39. The method of claim 38, wherein the method increases outflow through both the TM and the uveoscleral outflow pathways.

40. The method of claim 38, wherein the method increases outflow by flushing the system and/or affecting the ciliary body (CB), and/or by causing ocular tissues to become more porous.

41. The method of claim 29, wherein the method causes mechanical deformation of the TM.

42. The method of claim 29, wherein the formulation or implant creates an apparent an arc-shape in the SCS or the supraciliary space.

43. The method of claim 29, wherein the method comprises multiple injections of the formulation into the SCS or the supraciliary space, and wherein the multiple injections create an apparent arc-shape in the SCS or the supraciliary space.

44. The method of claim 29, further comprising an additional procedure for reducing IOP in the eye of the subject.

45. The method of claim 44, wherein the additional procedure is a surgery or the administration of a drug.

46. The method of claim 45, wherein the drug is administered to the subject via an ocular route of administration.

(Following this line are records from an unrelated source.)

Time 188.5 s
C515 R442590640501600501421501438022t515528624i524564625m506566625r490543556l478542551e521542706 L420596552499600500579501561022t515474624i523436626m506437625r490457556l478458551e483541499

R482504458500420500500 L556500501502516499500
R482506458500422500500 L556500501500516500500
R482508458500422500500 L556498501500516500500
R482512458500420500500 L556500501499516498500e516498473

47. The method of claim 45, wherein the drug is present in a pharmacologically active injectable formulation.

48. The method of claim 45, wherein the drug is selected from the group consisting of cholinergic agents, latrunculins, ROCK inhibitors, prostaglandin analogues, α-adrenic receptor agonists, β-adrenergic receptor blockers, prostaglandin EP2 agonists, nitric oxide-donating prostaglandin F2α analogs, phosphylene iodide, and echothiopate iodide.

49. The method of claim 45, wherein the drug is selected from the group consisting of Dorzolamide/Timolol (Cospot), Carteolol, Bimatoprost (Lumigan), Latanoprost (Xalatan), Brimonidine, Betaxolol (Betoptic), Travoprost, Dorzolamide (Trusopt), Timolol (Betimol), Pilocarpine, Brinzolamide (Azopt), Iopidine, Alphagan P, Betagan, OptiPranolol, Istalol, Timoptic-XE, Neptazane, Diamox Sequels, Isopto Carpine, Isopto Carbachol, Pilopine HS gel, Pilocarpine CL ophthalmic solution USP, Combigan, Simbrinza suspension, Travatan Z, Lumigan, Zioptan, and Xalatan.

50. The method of claim 45, wherein the surgery is a minimally invasive glaucoma surgery (MIGS).

51. The method of claim 45, wherein the surgery comprises the application of a shunt.

52. The method of claim 44, wherein the method and the additional procedure provide an additive or synergistic reduction in IOP.

53. The method of claim 29, wherein the formulation is injected using a hollow microneedle.

54. The method of claim 29, wherein the subject is a mammal.

55. The method of claim 54, wherein the mammal is a human.

56. A method of treating glaucoma in a human in need thereof comprising non-surgically administering a non-pharmacologically active injectable formulation to the anterior suprachoroidal space (SCS) or the supraciliary space of the eye of the human by using a hollow microneedle, whereupon administration, the intraocular pressure (IOP) is reduced.